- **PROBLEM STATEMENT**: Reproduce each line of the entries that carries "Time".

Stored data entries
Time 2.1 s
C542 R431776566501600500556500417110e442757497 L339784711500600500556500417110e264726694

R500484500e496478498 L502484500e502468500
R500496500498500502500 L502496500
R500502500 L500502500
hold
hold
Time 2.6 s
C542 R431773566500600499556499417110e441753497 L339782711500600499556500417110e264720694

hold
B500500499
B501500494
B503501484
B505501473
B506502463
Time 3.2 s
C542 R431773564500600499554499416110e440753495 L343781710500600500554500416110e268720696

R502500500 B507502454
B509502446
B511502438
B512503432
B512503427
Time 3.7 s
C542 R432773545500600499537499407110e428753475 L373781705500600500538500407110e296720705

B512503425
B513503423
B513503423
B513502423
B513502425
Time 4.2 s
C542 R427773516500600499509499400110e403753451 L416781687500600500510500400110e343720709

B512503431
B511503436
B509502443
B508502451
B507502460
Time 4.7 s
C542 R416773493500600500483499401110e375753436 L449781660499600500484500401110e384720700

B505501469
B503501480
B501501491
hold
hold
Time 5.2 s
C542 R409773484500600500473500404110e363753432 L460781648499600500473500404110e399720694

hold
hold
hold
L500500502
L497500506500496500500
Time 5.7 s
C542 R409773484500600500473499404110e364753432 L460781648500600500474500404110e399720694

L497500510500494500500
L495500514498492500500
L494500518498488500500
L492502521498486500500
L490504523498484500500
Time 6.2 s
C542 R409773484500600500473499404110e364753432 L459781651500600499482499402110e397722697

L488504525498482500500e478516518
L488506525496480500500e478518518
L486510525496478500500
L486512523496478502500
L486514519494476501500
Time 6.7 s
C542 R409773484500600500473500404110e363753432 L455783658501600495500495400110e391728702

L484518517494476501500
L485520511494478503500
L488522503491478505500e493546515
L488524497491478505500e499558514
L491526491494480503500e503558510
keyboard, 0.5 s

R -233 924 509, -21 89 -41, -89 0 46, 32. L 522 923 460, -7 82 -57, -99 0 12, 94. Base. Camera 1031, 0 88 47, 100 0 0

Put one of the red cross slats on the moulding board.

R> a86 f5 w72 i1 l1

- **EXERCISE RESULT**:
Time 2.1 s
Time 2.6 s
Time 3.2 s
Time 3.7 s
Time 4.2 s
Time 4.7 s
Time 5.2 s
Time 5.7 s
Time 6.2 s
Time 6.7 s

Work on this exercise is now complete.